Welcome back, and happy new year everyone!
Well – this was meant to be a weekly post – and I’m almost 3 months late for that. But – better late than never!
If you’re new to this blog series, head on over to part 1 to catch up on what we’re doing here. That first post sets the stage, gives motivation to the problem, and sets the parameters of the challenge.
In the last solution, one of the biggest issues is the redundancy of wrapping the string. The solution is largely based upon the fact that we wrap and then find the segments we need to correct. In this attempt, I try to rectify this by instead identifying the strings that need to be hyphenated upfront. So how do we do that?
Now, the recursive approach is out. Instead I try to find a way to split the string upfront, but I do some wonky things. I wanted to modify the string in place as I go, and in the process I exercise some bad practice. I declare insert_break
inside this function and do so to leverage the name spaces, because when I walk over the string, I look back outside to grab text
and the buffer count, which ultimately makes things more complicated. But in this example I manage to only run str_wrap()
once. Unfortunately, I’m still left with quite a bit of overhead, making this solution still undesirable. Nonetheless – there’s still a learning experience to be had!
#' @param text String to be wrapped
#' @param width Longest allowable width of a line
#'
#' @return Wrapped string
overflow_wrap2 <- function(text, width) {
# Don't go down this hole if we can avoid it
if (nchar(text) < width) {
return(text)
}
# Find where the splits need to happen
sections <- str_locate_all(text, paste0("\\w{", width-1, "}(?=\\w)"))[[1]] #[1]
if (!is_empty(sections)) {
# Trackers
buff <- 0 #[2]
insert_break <- function(loc) {
st <- str_sub(text, end = loc + buff) #[3]
en <- str_sub(text, start = loc + 1 + buff) #[4]
buff <<- buff + 2 #[5]
text <<- paste(c(st, en), collapse = "- ") #[6]
}
# Walk the identified sections to insert the hyphenation
# Use the 'end' column of the sections matrix
walk(sections[,2], ~ insert_break(.))
}
# Wrap the final string
str_wrap(text, width) #[7]
}
# Vectorized version of overflow_wrap2
overflow_wrapper2 <- Vectorize(overflow_wrap2, vectorize.args = "text") #[8]
What I’m actually doing here is inserting "- "
into words longer than the alotted width. Going back to our desired goal, we’re using hyphens to break those long running words so they wrap properly. By inserting a hyphen and a space, when I run str_wrap()
, the wrapping happens the way I’d like it to.
To break down the algorithm a gain, here’s what I do:
(numbers line up with the numbers in the comments within the code above)
- Identify any word within the input string that’s longer than the specified width
- Create a buffer that will track the extending length of the string
- Slice out the beginning of the string to an identified break point
- Slice out the break point to the end of the string
- Increment the buffer by the length of the text I’m inserting
- Paste the text back together, inserting
"- "
in between the split sections of string - Wrap the text on the newly prepared string using
str_wrap()
Note that points 3 through 6 happen within the insert_break()

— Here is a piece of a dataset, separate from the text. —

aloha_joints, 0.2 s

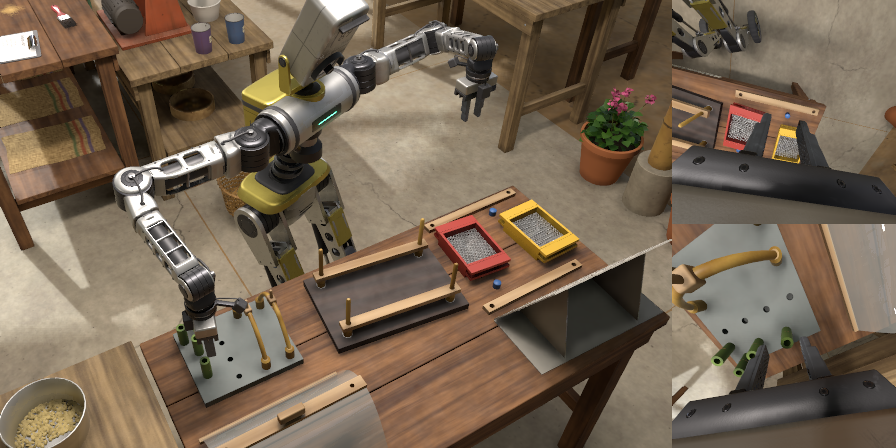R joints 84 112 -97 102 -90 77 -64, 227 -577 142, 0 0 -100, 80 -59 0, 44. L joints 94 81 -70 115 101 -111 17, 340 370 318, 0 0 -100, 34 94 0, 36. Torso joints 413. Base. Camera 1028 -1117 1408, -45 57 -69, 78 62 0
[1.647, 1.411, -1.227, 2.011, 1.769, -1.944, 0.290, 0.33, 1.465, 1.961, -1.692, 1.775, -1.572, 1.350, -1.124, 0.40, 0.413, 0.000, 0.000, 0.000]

function. Because there can be multiple sections that need breaks inserted, I iterate over each identified section using purrr::walk()
.
Lastly, there’s item number 8 from the code above. This function was originally written to take in a single element text vector. Using the Vectorize()
function, this allows us to vectorize our function over multi-element character vectors, as we would encounter in a data frame.
Sidebar about regular expressions
If you haven’t dabbled into the world of regular expressions, I highly recommend it. When you’re working with text, you’re inevitably going to come across some situation where a good regex will lead you to a nice and elegant solution. Plus, there’s always something satisfying about working out a monster like this and realizing that it finally works:
(a(\+\d+)?|x+)(\.(a(\+\d+)?|x+)?)?
You tell ME what it does.
As a quick aside, if you want to quickly learn the basics of regular expressions, I highly recommend this tutorial. Furthermore, regex101.com is an incredible tool any time you’re trying to work the kinks out of an expression.
Ok, moving on.
With that outline of the algorithm broken down, let’s dabble into some of the nuance. Using regular expressions I’m able to find each string segment in which I’d need to insert a hyphen upfront using stringr::str_locate_all
. This ends up being quite nice and concise:
sections <- str_locate_all(text, paste0("\w{", width-1, "}(?=\w)"))[[1]]
A few things worth calling out – stringr::str_locate_all()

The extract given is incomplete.